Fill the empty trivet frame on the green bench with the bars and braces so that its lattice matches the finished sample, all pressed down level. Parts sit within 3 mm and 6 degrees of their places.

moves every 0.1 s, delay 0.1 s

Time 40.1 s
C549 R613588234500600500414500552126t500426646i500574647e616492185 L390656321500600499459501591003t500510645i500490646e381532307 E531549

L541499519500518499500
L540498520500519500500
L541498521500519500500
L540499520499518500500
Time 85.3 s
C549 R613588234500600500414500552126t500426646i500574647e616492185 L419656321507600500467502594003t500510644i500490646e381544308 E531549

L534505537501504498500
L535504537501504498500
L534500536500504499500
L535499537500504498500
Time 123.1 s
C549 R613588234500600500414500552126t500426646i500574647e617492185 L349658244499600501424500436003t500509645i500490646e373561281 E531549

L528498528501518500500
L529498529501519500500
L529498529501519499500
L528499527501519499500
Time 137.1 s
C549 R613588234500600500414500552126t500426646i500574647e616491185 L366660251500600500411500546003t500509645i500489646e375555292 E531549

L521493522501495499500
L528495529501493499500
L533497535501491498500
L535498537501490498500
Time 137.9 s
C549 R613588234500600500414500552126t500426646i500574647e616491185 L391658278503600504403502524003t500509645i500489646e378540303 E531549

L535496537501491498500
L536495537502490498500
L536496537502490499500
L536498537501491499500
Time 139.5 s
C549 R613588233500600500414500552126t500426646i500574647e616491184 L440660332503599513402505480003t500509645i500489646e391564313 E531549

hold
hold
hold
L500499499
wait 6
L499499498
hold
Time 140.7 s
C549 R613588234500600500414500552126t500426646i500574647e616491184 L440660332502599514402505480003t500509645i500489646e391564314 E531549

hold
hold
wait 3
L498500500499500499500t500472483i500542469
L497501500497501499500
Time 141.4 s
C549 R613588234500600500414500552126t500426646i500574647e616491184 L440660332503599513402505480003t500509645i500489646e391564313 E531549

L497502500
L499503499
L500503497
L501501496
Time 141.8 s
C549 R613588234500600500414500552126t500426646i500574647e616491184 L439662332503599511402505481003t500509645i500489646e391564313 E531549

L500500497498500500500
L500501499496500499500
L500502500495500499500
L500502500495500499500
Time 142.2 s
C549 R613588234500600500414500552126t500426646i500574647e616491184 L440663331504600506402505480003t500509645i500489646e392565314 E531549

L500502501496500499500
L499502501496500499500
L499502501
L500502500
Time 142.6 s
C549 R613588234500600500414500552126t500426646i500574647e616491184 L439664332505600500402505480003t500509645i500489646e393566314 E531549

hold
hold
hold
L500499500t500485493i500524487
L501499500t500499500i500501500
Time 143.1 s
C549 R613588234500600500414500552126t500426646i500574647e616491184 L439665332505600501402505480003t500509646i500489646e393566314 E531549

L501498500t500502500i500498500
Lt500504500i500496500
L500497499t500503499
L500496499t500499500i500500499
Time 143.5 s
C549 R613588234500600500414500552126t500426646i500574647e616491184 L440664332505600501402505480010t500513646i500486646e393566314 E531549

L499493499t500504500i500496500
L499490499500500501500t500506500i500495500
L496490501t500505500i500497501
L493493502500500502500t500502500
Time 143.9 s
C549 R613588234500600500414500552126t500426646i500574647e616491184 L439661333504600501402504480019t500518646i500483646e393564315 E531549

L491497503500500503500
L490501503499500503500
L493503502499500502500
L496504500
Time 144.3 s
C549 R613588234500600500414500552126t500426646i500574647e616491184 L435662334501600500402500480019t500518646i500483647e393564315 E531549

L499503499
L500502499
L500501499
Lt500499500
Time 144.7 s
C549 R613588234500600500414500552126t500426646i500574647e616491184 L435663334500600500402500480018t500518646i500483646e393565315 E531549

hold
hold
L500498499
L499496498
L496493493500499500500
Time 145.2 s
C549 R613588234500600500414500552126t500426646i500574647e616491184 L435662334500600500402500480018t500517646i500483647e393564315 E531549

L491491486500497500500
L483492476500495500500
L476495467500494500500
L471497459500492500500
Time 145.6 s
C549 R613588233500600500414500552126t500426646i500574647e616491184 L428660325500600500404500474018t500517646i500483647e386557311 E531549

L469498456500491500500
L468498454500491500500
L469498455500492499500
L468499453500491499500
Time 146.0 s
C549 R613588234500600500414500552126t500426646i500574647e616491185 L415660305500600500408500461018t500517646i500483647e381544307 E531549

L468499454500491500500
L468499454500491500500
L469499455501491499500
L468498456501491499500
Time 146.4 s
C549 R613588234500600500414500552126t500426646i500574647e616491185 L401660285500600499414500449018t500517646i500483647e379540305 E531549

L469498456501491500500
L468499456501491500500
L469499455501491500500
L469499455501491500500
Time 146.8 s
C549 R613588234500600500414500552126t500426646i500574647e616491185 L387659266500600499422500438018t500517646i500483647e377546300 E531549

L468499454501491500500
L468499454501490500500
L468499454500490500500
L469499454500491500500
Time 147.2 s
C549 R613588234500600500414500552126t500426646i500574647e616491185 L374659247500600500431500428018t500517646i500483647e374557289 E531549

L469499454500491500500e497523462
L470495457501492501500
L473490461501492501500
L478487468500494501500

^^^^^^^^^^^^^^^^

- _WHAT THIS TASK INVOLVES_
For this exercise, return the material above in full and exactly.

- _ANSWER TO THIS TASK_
Fill the empty trivet frame on the green bench with the bars and braces so that its lattice matches the finished sample, all pressed down level. Parts sit within 3 mm and 6 degrees of their places.

moves every 0.1 s, delay 0.1 s

Time 40.1 s
C549 R613588234500600500414500552126t500426646i500574647e616492185 L390656321500600499459501591003t500510645i500490646e381532307 E531549

L541499519500518499500
L540498520500519500500
L541498521500519500500
L540499520499518500500
Time 85.3 s
C549 R613588234500600500414500552126t500426646i500574647e616492185 L419656321507600500467502594003t500510644i500490646e381544308 E531549

L534505537501504498500
L535504537501504498500
L534500536500504499500
L535499537500504498500
Time 123.1 s
C549 R613588234500600500414500552126t500426646i500574647e617492185 L349658244499600501424500436003t500509645i500490646e373561281 E531549

L528498528501518500500
L529498529501519500500
L529498529501519499500
L528499527501519499500
Time 137.1 s
C549 R613588234500600500414500552126t500426646i500574647e616491185 L366660251500600500411500546003t500509645i500489646e375555292 E531549

L521493522501495499500
L528495529501493499500
L533497535501491498500
L535498537501490498500
Time 137.9 s
C549 R613588234500600500414500552126t500426646i500574647e616491185 L391658278503600504403502524003t500509645i500489646e378540303 E531549

L535496537501491498500
L536495537502490498500
L536496537502490499500
L536498537501491499500
Time 139.5 s
C549 R613588233500600500414500552126t500426646i500574647e616491184 L440660332503599513402505480003t500509645i500489646e391564313 E531549

hold
hold
hold
L500499499
wait 6
L499499498
hold
Time 140.7 s
C549 R613588234500600500414500552126t500426646i500574647e616491184 L440660332502599514402505480003t500509645i500489646e391564314 E531549

hold
hold
wait 3
L498500500499500499500t500472483i500542469
L497501500497501499500
Time 141.4 s
C549 R613588234500600500414500552126t500426646i500574647e616491184 L440660332503599513402505480003t500509645i500489646e391564313 E531549

L497502500
L499503499
L500503497
L501501496
Time 141.8 s
C549 R613588234500600500414500552126t500426646i500574647e616491184 L439662332503599511402505481003t500509645i500489646e391564313 E531549

L500500497498500500500
L500501499496500499500
L500502500495500499500
L500502500495500499500
Time 142.2 s
C549 R613588234500600500414500552126t500426646i500574647e616491184 L440663331504600506402505480003t500509645i500489646e392565314 E531549

L500502501496500499500
L499502501496500499500
L499502501
L500502500
Time 142.6 s
C549 R613588234500600500414500552126t500426646i500574647e616491184 L439664332505600500402505480003t500509645i500489646e393566314 E531549

hold
hold
hold
L500499500t500485493i500524487
L501499500t500499500i500501500
Time 143.1 s
C549 R613588234500600500414500552126t500426646i500574647e616491184 L439665332505600501402505480003t500509646i500489646e393566314 E531549

L501498500t500502500i500498500
Lt500504500i500496500
L500497499t500503499
L500496499t500499500i500500499
Time 143.5 s
C549 R613588234500600500414500552126t500426646i500574647e616491184 L440664332505600501402505480010t500513646i500486646e393566314 E531549

L499493499t500504500i500496500
L499490499500500501500t500506500i500495500
L496490501t500505500i500497501
L493493502500500502500t500502500
Time 143.9 s
C549 R613588234500600500414500552126t500426646i500574647e616491184 L439661333504600501402504480019t500518646i500483646e393564315 E531549

L491497503500500503500
L490501503499500503500
L493503502499500502500
L496504500
Time 144.3 s
C549 R613588234500600500414500552126t500426646i500574647e616491184 L435662334501600500402500480019t500518646i500483647e393564315 E531549

L499503499
L500502499
L500501499
Lt500499500
Time 144.7 s
C549 R613588234500600500414500552126t500426646i500574647e616491184 L435663334500600500402500480018t500518646i500483646e393565315 E531549

hold
hold
L500498499
L499496498
L496493493500499500500
Time 145.2 s
C549 R613588234500600500414500552126t500426646i500574647e616491184 L435662334500600500402500480018t500517646i500483647e393564315 E531549

L491491486500497500500
L483492476500495500500
L476495467500494500500
L471497459500492500500
Time 145.6 s
C549 R613588233500600500414500552126t500426646i500574647e616491184 L428660325500600500404500474018t500517646i500483647e386557311 E531549

L469498456500491500500
L468498454500491500500
L469498455500492499500
L468499453500491499500
Time 146.0 s
C549 R613588234500600500414500552126t500426646i500574647e616491185 L415660305500600500408500461018t500517646i500483647e381544307 E531549

L468499454500491500500
L468499454500491500500
L469499455501491499500
L468498456501491499500
Time 146.4 s
C549 R613588234500600500414500552126t500426646i500574647e616491185 L401660285500600499414500449018t500517646i500483647e379540305 E531549

L469498456501491500500
L468499456501491500500
L469499455501491500500
L469499455501491500500
Time 146.8 s
C549 R613588234500600500414500552126t500426646i500574647e616491185 L387659266500600499422500438018t500517646i500483647e377546300 E531549

L468499454501491500500
L468499454501490500500
L468499454500490500500
L469499454500491500500
Time 147.2 s
C549 R613588234500600500414500552126t500426646i500574647e616491185 L374659247500600500431500428018t500517646i500483647e374557289 E531549

L469499454500491500500e497523462
L470495457501492501500
L473490461501492501500
L478487468500494501500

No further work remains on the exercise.